JOURNAL ARTICLE

Transforming ability of MEN2A-RET requires activation of the phosphatidylinositol 3-kinase/AKT signaling pathway

C Segouffin-Cariou, M Billaud
Journal of Biological Chemistry 2000 February 4, 275 (5): 3568-76
10652352
The RET gene codes for a receptor tyrosine kinase that plays a crucial role during the development of both the enteric nervous system and the kidney.

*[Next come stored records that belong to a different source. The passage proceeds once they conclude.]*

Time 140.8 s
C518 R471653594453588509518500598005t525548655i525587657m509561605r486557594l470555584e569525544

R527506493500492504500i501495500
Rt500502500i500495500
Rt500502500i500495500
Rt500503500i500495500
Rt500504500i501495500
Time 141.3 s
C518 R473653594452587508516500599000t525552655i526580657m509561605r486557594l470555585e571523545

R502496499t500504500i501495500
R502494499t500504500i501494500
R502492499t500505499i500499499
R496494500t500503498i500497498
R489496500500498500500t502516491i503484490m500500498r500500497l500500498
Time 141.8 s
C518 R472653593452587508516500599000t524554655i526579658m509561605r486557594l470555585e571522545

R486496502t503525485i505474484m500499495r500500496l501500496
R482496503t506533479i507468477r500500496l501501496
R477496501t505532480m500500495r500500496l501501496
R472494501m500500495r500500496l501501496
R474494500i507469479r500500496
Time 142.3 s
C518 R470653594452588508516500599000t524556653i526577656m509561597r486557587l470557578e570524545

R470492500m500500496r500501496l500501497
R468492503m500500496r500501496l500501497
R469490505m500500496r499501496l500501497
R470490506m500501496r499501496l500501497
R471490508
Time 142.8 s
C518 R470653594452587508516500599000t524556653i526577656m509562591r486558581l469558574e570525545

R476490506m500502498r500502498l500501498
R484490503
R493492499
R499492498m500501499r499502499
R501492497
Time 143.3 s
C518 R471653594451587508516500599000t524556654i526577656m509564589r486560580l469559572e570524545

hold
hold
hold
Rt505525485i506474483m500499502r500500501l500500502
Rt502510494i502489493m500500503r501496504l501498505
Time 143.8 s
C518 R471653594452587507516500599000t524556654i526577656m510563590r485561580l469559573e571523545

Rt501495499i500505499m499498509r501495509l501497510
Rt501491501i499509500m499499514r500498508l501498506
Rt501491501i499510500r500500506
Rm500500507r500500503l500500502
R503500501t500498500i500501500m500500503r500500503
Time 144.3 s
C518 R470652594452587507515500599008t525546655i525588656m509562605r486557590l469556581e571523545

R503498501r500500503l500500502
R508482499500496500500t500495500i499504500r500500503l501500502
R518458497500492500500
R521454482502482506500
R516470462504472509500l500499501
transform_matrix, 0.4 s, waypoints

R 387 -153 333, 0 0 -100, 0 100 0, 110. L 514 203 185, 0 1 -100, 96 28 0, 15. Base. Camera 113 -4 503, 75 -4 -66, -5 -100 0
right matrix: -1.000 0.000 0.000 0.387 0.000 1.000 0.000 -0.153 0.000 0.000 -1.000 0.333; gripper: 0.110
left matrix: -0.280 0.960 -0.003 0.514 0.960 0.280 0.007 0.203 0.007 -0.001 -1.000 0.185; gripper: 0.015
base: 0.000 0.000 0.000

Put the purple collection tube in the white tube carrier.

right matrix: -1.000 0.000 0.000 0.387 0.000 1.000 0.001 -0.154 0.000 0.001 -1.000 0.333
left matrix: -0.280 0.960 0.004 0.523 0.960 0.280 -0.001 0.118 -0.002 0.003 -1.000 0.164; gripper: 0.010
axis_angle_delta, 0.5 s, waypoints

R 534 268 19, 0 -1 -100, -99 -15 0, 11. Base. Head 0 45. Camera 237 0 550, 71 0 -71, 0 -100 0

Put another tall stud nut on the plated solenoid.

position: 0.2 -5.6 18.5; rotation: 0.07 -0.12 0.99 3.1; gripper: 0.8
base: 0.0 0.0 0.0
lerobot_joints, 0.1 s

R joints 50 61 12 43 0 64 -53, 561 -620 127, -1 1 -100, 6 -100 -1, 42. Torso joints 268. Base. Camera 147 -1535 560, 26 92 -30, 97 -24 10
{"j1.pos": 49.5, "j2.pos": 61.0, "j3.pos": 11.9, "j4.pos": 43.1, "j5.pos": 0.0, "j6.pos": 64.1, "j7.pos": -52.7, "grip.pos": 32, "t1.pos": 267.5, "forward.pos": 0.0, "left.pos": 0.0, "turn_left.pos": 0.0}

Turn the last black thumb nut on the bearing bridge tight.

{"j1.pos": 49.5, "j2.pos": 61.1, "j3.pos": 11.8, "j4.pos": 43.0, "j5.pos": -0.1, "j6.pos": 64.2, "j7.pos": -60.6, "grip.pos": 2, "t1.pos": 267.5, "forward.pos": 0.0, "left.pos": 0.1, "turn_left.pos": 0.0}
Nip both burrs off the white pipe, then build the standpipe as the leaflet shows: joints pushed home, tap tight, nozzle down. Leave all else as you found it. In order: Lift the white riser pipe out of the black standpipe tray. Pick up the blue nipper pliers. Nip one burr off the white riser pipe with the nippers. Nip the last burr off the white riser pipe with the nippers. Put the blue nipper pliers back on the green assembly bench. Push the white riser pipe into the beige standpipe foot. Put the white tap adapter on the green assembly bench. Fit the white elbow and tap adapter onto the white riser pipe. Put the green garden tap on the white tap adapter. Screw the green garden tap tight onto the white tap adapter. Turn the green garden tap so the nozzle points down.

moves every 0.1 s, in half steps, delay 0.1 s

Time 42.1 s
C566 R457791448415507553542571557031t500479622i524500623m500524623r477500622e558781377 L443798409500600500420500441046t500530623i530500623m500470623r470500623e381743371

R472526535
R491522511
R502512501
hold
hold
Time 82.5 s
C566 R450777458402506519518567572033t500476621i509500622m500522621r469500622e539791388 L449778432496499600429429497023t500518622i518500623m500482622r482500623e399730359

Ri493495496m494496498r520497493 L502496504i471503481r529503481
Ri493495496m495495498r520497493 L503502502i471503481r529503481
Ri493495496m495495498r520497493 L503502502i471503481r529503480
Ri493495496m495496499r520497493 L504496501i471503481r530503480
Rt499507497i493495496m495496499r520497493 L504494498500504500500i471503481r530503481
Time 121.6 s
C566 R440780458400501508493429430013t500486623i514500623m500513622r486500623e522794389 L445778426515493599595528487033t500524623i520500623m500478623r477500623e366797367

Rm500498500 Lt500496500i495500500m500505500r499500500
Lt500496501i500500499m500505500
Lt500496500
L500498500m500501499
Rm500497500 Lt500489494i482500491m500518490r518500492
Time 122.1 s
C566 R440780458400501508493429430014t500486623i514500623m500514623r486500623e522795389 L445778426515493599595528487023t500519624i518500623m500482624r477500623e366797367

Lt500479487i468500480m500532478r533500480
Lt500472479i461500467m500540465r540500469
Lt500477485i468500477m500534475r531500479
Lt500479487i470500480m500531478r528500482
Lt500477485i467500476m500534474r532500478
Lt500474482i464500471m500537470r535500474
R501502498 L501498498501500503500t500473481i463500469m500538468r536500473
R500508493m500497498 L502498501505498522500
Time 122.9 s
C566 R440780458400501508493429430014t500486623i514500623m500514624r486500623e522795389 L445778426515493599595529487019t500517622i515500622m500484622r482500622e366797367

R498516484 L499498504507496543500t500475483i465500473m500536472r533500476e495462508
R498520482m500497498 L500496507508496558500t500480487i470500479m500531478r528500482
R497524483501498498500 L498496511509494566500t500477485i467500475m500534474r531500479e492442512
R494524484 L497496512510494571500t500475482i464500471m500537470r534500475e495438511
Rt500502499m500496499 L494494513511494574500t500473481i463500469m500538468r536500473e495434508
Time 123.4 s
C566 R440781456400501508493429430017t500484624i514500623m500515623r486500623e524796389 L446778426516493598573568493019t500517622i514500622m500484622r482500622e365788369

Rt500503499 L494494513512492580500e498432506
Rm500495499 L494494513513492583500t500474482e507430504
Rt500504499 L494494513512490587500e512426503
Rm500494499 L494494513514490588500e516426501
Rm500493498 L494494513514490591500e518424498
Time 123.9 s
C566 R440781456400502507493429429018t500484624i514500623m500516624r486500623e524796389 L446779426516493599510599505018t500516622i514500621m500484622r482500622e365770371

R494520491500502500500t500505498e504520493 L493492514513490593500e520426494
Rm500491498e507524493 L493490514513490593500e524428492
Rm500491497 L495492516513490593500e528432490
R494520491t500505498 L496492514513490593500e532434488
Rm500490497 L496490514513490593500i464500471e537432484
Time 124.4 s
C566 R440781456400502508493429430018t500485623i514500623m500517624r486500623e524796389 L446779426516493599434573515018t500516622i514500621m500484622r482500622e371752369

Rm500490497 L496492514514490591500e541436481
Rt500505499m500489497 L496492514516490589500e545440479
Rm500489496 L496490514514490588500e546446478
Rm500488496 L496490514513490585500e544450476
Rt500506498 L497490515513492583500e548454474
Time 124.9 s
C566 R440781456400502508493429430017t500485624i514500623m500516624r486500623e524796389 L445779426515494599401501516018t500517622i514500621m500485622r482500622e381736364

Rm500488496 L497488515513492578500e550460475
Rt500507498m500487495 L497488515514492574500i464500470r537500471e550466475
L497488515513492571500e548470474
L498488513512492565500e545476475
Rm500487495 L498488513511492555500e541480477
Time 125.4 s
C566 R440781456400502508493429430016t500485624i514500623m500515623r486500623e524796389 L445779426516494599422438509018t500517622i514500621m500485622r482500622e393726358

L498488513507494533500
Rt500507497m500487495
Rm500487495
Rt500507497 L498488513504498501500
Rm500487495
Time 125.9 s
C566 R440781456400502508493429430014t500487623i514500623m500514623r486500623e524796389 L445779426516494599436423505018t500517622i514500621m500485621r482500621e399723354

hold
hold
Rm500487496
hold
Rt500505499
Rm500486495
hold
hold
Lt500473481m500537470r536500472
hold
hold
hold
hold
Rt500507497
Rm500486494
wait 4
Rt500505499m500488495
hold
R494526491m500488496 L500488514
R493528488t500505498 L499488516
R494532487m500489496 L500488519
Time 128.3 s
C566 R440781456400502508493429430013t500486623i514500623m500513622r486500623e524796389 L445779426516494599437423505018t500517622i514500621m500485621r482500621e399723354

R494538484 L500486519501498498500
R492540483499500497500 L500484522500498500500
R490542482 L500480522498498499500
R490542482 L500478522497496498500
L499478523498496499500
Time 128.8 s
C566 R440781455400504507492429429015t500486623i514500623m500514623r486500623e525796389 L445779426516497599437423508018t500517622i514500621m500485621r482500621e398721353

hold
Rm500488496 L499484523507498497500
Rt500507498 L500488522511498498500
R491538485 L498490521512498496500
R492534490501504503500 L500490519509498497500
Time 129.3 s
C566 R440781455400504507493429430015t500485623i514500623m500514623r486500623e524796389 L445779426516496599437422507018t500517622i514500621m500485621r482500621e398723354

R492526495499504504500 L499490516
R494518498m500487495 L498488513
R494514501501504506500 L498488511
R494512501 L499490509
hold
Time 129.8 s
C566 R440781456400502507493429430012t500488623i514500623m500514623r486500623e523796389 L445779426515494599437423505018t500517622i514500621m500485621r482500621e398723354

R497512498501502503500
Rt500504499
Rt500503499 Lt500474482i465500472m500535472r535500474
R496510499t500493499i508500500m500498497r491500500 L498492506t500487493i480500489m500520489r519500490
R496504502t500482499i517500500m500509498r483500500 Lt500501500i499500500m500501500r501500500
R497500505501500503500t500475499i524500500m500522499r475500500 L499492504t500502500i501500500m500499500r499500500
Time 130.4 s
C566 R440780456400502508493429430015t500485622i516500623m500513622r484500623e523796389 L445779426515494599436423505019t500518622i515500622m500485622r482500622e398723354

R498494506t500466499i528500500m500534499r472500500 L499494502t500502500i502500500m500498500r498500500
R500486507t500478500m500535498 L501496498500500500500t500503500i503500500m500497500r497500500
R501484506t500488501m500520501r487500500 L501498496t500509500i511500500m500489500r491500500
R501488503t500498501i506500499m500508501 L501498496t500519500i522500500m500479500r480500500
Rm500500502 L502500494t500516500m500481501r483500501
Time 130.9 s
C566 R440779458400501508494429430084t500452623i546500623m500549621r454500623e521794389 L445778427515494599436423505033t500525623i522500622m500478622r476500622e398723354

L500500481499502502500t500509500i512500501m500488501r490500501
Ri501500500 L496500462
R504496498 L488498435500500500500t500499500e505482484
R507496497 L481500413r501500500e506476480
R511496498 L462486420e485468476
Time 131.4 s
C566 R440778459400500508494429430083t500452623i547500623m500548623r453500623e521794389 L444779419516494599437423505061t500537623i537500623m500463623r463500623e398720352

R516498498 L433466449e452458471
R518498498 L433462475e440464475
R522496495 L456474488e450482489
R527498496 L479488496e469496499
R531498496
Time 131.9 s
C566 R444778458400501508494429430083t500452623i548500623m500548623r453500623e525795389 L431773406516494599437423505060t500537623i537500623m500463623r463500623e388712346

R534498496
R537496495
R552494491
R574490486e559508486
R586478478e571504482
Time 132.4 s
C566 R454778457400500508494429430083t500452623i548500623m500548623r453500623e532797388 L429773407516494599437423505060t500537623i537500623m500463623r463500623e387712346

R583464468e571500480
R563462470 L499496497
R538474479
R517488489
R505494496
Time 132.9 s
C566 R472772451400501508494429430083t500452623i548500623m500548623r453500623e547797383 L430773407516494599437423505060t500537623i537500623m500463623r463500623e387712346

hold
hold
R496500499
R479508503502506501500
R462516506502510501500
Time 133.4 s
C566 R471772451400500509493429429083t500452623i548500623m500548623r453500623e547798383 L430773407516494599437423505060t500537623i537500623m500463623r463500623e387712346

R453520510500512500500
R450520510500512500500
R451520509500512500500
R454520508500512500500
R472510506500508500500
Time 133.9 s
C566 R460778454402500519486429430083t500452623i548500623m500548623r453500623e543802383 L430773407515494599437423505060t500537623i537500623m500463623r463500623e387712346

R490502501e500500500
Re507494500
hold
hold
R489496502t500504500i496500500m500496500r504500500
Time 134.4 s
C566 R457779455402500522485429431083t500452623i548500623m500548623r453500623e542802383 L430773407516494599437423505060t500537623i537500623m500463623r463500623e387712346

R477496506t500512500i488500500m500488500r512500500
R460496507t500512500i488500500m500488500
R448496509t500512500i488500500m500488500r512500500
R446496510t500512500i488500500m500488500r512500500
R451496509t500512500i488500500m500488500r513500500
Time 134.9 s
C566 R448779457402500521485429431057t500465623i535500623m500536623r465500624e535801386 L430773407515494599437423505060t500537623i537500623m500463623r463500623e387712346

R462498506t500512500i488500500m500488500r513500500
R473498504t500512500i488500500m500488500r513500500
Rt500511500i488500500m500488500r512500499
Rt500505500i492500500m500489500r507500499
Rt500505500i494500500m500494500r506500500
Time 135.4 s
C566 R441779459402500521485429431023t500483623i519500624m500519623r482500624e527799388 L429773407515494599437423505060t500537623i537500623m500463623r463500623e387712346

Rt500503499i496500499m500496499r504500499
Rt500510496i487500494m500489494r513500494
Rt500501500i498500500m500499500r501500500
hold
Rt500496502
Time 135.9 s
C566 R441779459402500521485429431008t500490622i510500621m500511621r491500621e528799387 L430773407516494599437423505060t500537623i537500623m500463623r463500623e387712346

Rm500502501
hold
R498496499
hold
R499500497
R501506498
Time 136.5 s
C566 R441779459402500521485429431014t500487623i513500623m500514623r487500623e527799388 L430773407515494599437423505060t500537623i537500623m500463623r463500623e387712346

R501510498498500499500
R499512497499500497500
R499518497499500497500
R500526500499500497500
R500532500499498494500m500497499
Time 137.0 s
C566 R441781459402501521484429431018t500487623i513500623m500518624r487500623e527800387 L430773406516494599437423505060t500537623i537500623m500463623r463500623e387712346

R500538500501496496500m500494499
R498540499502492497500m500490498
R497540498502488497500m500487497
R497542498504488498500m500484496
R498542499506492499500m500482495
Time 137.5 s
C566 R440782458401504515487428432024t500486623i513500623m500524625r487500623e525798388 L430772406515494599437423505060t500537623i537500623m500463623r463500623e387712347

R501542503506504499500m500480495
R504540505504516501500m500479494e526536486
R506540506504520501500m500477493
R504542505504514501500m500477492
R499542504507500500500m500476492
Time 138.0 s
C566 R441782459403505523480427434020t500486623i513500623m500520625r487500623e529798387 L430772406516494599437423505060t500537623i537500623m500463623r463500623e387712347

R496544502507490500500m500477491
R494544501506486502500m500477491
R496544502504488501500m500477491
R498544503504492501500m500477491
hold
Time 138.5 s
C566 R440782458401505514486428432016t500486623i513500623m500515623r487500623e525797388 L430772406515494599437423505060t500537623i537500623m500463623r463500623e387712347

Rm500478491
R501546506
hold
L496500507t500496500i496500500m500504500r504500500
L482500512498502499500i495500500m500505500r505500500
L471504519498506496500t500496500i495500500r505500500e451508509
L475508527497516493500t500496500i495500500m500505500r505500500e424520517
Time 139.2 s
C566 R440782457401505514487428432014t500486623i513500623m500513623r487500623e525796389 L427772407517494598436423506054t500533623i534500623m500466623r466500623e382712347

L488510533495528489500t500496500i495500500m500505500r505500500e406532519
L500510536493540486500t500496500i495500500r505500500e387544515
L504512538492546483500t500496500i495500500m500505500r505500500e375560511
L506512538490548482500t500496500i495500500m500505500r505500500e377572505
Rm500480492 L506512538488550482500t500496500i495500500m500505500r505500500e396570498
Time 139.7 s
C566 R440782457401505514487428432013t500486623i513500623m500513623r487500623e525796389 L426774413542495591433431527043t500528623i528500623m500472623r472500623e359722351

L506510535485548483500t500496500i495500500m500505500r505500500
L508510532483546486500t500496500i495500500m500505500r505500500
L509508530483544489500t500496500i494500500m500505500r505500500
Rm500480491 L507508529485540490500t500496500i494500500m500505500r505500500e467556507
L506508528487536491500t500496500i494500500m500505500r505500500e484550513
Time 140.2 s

Germ line missense mutations at one of six codons specifying extracytoplasmic cysteines are responsible for two related cancer disorders as follows: multiple endocrine neoplasia type2A (MEN2A) and familial medullary thyroid carcinoma (FMTC). MEN2A and FMTC mutations result in a constitutive catalytic activity and as a consequence convert RET into a dominantly acting transforming gene. Although it has been shown that RET-MEN2 mutants activate several transduction pathways, their respective contribution to the neoplastic phenotype remains poorly understood. Over the past few years, it has become increasingly clear that the transforming ability of several viral and cellular oncoproteins depends on their capacity to activate phosphatidylinositol 3-kinase (PI3K). We now report that RET carrying a representative MEN2A mutation at Cys-634 (termed RET-MEN2A) activates PI3K and its downstream effector, the serine/threonine kinase AKT/protein kinase B. Previous studies have demonstrated that mutation of Tyr-1062, which is the intracellular docking site for Shc and Enigma on RET, abolishes the RET-MEN2A transforming activity. We provide evidence that mutation of Tyr-1062 abrogates the binding of the p85 regulatory subunit of PI3K to RET-MEN2A and the subsequent stimulation of the PI3K/AKT pathway. Furthermore, infection of rat fibroblasts with a retrovirus expressing a dominant-interfering form of PI3K suppresses RET-MEN2A-dependent transformation, whereas overexpression of AKT enhances the RET-MEN2A oncogenic potential. In summary, these data are consistent with the notion that RET-mediated cell-transforming effect is critically dependent on the activation of the PI3K/AKT pathway.